Uma das coisas mais bonitas do texto é a reação do adulto diante do desamparo infantil (“Por que a dor infantil é tão poderosa?”). Por isso, desorientado e perplexo diante desse sorvedouro emocional, Kafka diz a menina que a boneca não se perdeu, que ela “viajou”, e que ela receberá no dia seguinte uma carta explicando tudo, criando um tumulto de expectativa, uma fenda na realidade prosaica: “Por nada neste mundo, por mais criança que fosse, ela esqueceria a carta. Chegaria em casa e passaria o resto do dia pensando nela. Almoçaria, jantaria e iria dormir se tirá-la da cabeça. Não havia mais nada. Sem Brígida, só lhe restava a carta. Um pequeno grande mundo. Franz Kafka tinha certeza de que pela manhã ela acordaria e faria tudo o que devia, brincar, estudar, ir à escola ou qualquer outra coisa a que estivesse acostumada, mas, quando chegasse a hora, correria até o parque Steglitz à sua procura…”

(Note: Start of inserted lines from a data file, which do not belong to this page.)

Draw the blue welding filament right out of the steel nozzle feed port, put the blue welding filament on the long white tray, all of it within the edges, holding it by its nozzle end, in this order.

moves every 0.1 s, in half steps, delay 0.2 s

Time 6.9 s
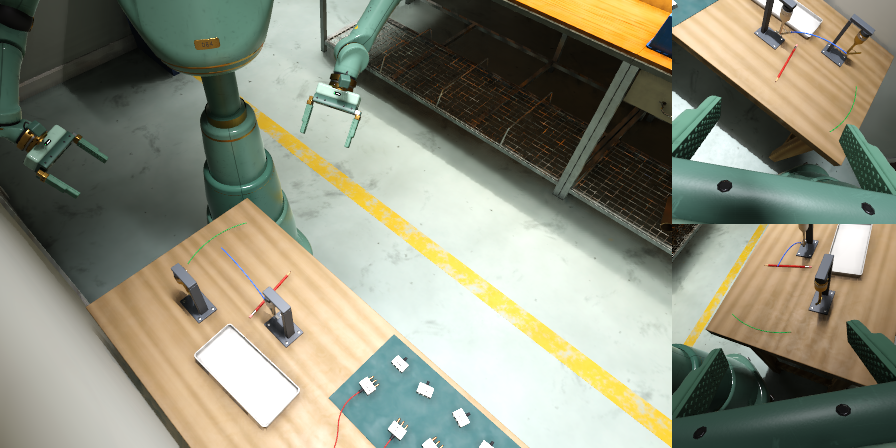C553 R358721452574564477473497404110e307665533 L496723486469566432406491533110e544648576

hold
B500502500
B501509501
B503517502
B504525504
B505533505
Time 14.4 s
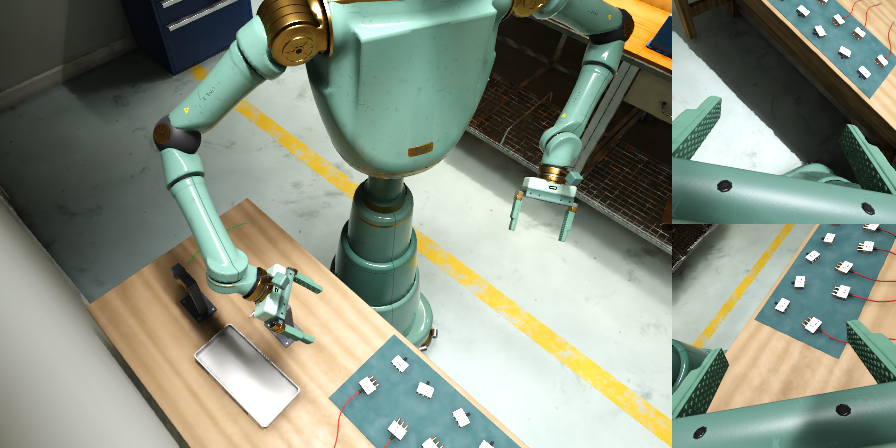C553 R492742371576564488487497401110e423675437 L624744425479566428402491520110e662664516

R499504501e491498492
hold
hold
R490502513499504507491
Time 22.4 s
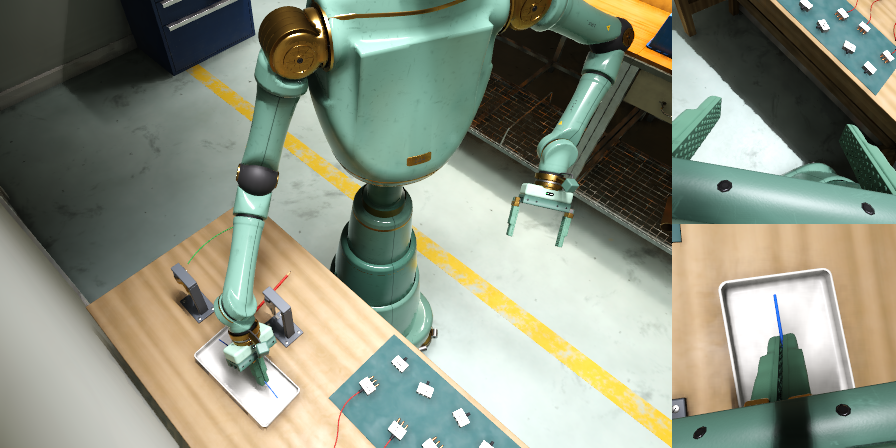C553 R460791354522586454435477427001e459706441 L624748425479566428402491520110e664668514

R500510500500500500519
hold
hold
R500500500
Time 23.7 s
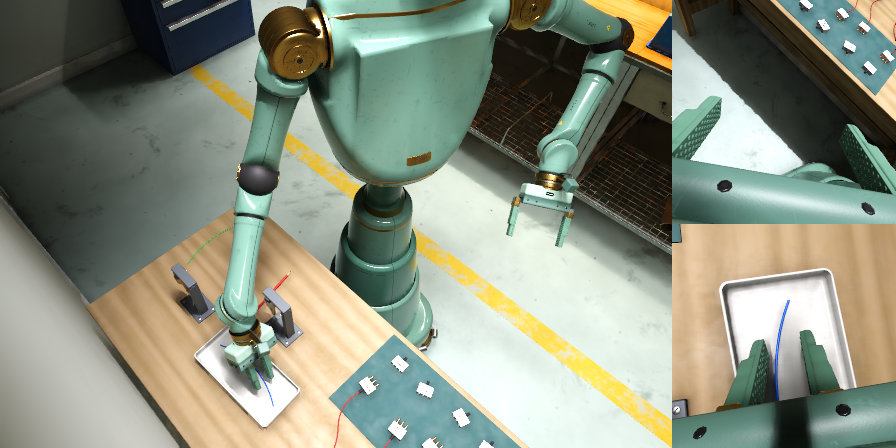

E ele se entrega febrilmente, assim como em todos os seus projetos de escrita, a compor a carta em que Brígida se explica. Ela é um sucesso. A pequena Elsi “viaja” com sua boneca e então fica à espera de mais, e mais. E aí Kafka se vê enredado por uma menina-sultão que lhe exige o sherazadiano ofício de dar conta do destino da sua boneca viajante. A voracidade do mundo infantil, as exigências do maravilhamento infantil às quais estamos tão pouco equipados a corresponder (“De quantas cartas Elsi precisaria para ser feliz? E Brigida, de quantas para se libertar?”; “A menina nunca perguntava nada sobre ele. Que importava? Os pequenos imaginam que a vida alheia é como sua própria vida. O essencial para ela eram as cartas”; “Elsi nunca se cansaria. Brígida era sua boneca, e cada carta era um maravilhoso jogo e a possibilidade de continuar a seu lado, unidas, compartilhando os dias felizes de sua existência. O final não viria por conta dela, mas dele mesmo”).

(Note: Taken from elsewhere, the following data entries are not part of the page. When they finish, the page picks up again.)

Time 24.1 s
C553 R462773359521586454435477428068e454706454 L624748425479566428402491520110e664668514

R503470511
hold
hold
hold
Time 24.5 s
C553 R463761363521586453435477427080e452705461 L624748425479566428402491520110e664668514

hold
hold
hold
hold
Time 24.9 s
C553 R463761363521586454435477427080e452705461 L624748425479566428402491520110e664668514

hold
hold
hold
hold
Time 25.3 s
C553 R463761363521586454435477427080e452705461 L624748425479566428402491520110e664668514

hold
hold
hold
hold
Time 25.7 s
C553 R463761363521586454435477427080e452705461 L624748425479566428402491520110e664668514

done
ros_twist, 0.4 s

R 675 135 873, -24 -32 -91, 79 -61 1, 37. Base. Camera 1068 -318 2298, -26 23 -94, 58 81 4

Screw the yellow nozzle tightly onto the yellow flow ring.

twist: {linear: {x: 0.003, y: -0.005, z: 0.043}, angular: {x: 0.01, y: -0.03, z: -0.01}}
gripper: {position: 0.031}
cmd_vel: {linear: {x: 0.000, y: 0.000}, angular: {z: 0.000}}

Assim, a cada noite ele se vê obrigado a prolongar a viagem de Brígida pelos mais diversos continentes (“No mundo das bonecas não existiam fronteiras, nem raças, nem problemas com as diversas línguas”), deixando sua própria e agônica obra interrompida, à espera, até que o impasse se resolva.

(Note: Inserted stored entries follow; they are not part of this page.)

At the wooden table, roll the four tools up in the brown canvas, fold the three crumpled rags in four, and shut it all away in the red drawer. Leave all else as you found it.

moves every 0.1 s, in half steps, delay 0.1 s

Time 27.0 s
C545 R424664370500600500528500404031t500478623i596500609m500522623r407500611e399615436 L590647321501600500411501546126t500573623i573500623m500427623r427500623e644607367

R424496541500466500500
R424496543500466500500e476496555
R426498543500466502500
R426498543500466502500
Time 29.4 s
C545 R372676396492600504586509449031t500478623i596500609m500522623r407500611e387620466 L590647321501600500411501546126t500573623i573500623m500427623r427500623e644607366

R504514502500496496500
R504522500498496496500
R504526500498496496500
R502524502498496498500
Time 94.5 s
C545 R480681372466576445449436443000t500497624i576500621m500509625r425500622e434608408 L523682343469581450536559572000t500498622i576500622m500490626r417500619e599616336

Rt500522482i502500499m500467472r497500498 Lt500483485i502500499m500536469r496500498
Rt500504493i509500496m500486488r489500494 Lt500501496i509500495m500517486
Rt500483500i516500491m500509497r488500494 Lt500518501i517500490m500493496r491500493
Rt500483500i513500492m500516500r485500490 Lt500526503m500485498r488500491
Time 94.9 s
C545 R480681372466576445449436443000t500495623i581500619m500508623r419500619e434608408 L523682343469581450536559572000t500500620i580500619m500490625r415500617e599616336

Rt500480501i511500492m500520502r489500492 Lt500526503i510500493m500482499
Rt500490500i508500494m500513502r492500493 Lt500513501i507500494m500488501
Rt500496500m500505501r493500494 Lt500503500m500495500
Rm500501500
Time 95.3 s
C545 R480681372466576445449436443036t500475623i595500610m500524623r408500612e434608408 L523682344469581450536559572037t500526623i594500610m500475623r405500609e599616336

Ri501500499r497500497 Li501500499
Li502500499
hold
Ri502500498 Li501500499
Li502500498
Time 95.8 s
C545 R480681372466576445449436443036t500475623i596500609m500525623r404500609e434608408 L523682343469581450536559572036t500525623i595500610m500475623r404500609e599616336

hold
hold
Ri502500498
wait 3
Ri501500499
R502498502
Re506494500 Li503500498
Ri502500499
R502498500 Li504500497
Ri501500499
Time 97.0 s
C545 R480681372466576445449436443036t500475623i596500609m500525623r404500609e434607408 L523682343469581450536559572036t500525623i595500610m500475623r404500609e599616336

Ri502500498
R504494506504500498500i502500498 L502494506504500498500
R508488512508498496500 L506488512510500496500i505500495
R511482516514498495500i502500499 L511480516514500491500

É uma bela idéia, como já afirmei antes, e gostei muito do livro, mas me permitam esse travo de insatisfação: não deixa de ser decepcionante Sierra i Fabra não ter mergulhado a fundo na ficção kafkiana da boneca, e ter dado vida às cartas, às viagens de Brígida. Senti falta disso o tempo todo da leitura: tudo é muito bem armado, o encontro de Kafka com Elsi, as semanas em que ele lhe entrega as cartas, a descrição do relacionamento dele com Dora, a caracterização de uma Berlim pós-guerra (e rumo a outra). O que faz falta é Brígida, no fundo ela continua desaparecida na narrativa, pois o autor nos mostra a “descrição” das suas aventuras, pouco se aventura em imaginar as próprias cartas, ou deixar que elas conduzam a narrativa geral.
Apontada esta limitação, mesmo assim KAFKA E A BONECA VIAJANTE é um texto digno de nota, e com uma proposta aliciadora.